Location
Lady Musgrave Island and Lagoon is a true coral cay situated
32 nautical miles from the Town of 1770
and and 51nm (100km) north
of Bundaberg. Lady Musgrave
National Park is a tropical paradise abundant in pisonia forests
and bird life. The island is set on 3000 acres of living reef with a deepwater
coral lagoon which is unique to the entire Great Barrier Reef Region.
Vegetation
Around
the cay’s edge exposed to wind and salt spray grows a fringe vegetation
of plants such as casuarinas, pandanus, argusia and scaevola. They
protect the shady pisonia forest on the inner part of the island.
Pisonia Grandis, the islands most common tree, can be recognised by its
broad light green leaves and soft wood. Pisonias are well adapted for
island life, with an ability to regenerate from fallen trunks or limbs.
During summer they produce large numbers of sticky seed clusters, which
stick to birds feathers and are thus transported between islands.
Birds
White-capped
noddies (black noddies) nest in large numbers on Lady Musgrave Island
from October to March with a peak in December. The noddies feed on small
surface swimming fish during the day and return to the island at night.
Their droppings provide a vital fertiliser from the sea and enable the
islands vegetation to develop.
Between October and May, the wedge-tailed
shearwaters (mutton birds) are present on the island. During the day the
shearwaters feed at sea returning to the island at dusk. The many
shearwater burrows in the outer zone of the pisonia forest make the area
difficult to walk through and should be avoided during the nesting
season, as the burrows collapse easily, causing the death of the
occupants. Nesting Turtles
Lady
Musgrave is an important nesting site for both green and loggerhead
turtles, with green turtles being more common. Nesting usually occurs at
night during high tide, with the main season from late November to
January. Hatchlings emerge from nests in the sand from about mid January
until late March, mostly from late afternoon to midnight.
Green turtles are under threat throughout the world. The rookeries of
Queensland are some of the few protected areas left for these gentle
animals to nest. They and their nests are fully protected by law.
History
The island was named
after Jeannie the American born wife of a Queensland
Governor Sir Anthony Musgrave. It is some 14
hectares (35 acres) in area. Properly described as a wooded sandy
cay. It has been built by wind driven waves pushing coral rubble,
sand and broken shells to one end of the reef. Now it is held
together by the roots of trees and shrubs fertilised by droppings,
called "Guano", from countless sea birds, who feed on fish plucked
from the ocean, and rest and breed on the island. There is no soil
or rocks there anywhere near the ocean's surface, such as we know of
on land.
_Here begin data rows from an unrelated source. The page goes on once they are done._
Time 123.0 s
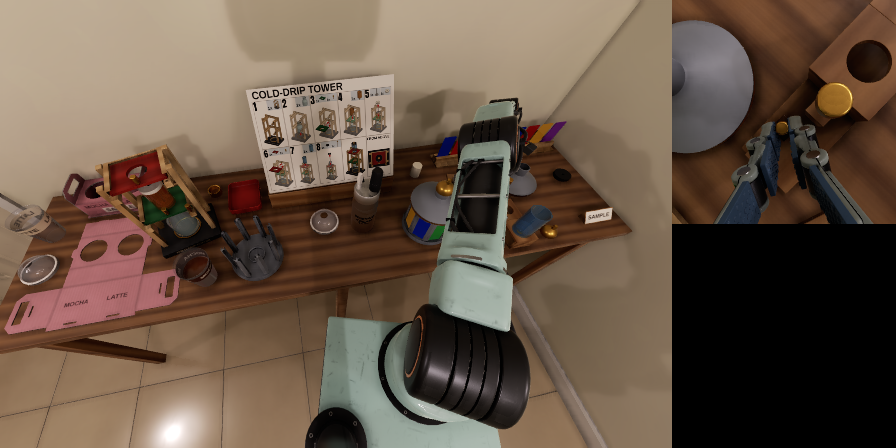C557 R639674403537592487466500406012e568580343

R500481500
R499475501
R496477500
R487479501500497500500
Any soil you might see comes from sand, the guano and a
compost of dead leaves and trees.
The lagoon is surrounded by
a great oblong coral ring striving to grow outwards which has collapsed
in the centre. Overall the reef and lagoon covers about 1,190 hectares
(3,000 acres). Yachts and trawlers anchor in the lagoon after entering
through the entrance which is the only deepwater access.